By Marshall Griffin and Matt Sepic, KWMU

Jefferson City, Mo. – Governor Matt Blunt hit the road Thursday to talk up a new health plan he announced in Wednesday's State of the State address. Blunt wants to replace Medicaid with a program called Missouri HealthNet.

But the governor's critics say his proposal will not help those cut from Medicaid in 2005.

The governor says the new plan is more prevention-focused, offers better choice of providers, and will lower the cost of insurance for those who cannot afford it.

But the Missouri Budget Project's Amy Blouin says while she's glad to see the Blunt taking a new interest in health care, she says his plan is far from comprehensive.

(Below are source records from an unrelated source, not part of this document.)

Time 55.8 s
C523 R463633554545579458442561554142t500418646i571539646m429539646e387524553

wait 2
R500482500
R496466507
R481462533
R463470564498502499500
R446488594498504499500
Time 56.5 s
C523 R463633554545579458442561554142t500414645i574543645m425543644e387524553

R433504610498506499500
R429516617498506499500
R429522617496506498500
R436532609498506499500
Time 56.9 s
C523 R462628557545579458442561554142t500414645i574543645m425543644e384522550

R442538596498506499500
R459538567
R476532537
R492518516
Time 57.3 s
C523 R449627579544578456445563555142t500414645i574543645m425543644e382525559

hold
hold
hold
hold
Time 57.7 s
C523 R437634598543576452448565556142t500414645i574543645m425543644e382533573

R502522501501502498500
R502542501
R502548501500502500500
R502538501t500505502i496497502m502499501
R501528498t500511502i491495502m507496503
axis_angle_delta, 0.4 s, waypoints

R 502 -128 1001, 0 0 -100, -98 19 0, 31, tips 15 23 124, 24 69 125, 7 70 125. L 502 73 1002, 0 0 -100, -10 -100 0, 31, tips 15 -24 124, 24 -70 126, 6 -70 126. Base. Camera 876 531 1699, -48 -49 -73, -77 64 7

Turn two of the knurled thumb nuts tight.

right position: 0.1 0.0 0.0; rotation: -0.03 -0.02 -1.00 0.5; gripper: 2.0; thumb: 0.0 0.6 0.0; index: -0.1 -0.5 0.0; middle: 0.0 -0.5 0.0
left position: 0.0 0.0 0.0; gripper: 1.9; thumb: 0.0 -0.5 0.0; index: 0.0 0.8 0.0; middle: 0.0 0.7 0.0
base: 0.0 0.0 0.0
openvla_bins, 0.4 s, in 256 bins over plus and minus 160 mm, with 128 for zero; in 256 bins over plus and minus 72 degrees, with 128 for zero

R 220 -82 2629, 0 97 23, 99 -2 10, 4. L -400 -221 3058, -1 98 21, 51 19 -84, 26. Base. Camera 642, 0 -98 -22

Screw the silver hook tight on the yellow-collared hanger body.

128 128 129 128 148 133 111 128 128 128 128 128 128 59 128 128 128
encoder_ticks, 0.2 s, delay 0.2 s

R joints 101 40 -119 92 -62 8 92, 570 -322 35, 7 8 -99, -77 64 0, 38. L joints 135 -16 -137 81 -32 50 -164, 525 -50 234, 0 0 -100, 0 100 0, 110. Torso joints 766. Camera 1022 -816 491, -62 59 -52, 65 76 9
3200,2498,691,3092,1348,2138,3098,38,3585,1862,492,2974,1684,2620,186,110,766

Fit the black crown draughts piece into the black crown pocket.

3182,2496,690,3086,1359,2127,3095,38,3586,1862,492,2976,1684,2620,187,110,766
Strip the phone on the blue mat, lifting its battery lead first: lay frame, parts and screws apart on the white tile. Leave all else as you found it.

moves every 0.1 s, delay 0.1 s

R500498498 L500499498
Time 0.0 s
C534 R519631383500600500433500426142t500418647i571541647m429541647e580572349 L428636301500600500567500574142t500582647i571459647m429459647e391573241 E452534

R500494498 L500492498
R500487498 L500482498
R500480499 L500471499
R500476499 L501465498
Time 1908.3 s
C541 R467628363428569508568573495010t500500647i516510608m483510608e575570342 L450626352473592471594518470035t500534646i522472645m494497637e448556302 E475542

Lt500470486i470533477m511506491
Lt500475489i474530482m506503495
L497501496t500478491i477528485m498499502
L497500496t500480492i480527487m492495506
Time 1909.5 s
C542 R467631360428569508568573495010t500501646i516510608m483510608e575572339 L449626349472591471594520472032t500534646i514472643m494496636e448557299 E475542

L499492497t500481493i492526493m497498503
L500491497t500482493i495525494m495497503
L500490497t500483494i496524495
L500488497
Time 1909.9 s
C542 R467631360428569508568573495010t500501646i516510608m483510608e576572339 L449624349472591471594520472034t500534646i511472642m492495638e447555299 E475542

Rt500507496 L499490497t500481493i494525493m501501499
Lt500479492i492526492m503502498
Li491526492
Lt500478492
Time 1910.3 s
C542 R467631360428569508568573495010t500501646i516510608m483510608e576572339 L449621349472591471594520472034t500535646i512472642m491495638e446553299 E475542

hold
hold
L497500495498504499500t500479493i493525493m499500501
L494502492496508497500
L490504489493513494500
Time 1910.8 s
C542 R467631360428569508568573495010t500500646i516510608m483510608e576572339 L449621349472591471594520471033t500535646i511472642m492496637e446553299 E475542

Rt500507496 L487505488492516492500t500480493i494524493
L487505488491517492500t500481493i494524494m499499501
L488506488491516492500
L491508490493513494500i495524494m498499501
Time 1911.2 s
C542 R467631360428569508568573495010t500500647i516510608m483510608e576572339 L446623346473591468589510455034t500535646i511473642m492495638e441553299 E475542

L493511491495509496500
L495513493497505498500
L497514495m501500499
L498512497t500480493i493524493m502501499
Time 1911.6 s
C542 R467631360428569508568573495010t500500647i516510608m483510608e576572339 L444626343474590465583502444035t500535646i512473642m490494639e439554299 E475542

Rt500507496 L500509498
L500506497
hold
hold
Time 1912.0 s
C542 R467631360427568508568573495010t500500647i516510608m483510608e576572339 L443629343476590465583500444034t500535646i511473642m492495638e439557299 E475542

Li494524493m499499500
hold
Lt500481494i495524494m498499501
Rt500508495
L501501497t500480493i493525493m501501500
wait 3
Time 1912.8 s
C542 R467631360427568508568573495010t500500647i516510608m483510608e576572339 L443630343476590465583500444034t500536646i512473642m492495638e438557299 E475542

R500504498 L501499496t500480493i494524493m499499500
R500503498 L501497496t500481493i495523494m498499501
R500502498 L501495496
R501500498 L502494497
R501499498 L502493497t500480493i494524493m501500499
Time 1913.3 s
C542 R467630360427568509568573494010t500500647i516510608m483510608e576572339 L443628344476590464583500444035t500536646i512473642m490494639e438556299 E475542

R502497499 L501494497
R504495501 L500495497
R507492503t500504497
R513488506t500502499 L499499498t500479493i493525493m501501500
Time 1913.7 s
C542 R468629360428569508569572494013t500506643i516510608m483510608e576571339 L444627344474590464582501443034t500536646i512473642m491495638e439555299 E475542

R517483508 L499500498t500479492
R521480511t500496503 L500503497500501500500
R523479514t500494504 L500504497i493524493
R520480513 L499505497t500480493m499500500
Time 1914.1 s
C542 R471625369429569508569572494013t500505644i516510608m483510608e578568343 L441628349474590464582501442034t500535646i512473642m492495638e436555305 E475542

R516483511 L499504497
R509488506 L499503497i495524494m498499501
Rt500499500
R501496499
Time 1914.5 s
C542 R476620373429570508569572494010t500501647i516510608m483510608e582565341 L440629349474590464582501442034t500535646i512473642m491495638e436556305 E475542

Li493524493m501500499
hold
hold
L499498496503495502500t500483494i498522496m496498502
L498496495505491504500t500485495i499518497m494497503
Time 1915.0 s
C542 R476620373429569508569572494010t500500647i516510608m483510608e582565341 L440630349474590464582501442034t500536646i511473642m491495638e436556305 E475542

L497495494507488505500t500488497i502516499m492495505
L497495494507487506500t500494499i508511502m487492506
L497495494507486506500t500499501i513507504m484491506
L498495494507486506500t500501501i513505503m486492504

"The 100,000 people who lost health care because of the Medicaid cuts in 2005 don't seem to get anything from this proposal."

Blouin says Blunt should look to his fellow Republican governors in Massachusetts and California and build on the old Medicaid system rather than replace it.

The Legislative Black Caucus is also expressing dissatisfaction with Blunt's HealthNet program.

The group is calling for restoration of the Medicaid cuts the legislature made two years ago.

Caucus Chairman John Bowman of St. Louis County says a study of hospitals within his district shows the number of children visiting emergency rooms rose by around 80,000 after the cuts went into effect.

"The cuts did not provide us with a cost savings, but as we know it was a cost shift, and it's also causing insurance premiums to rise," Bowman said.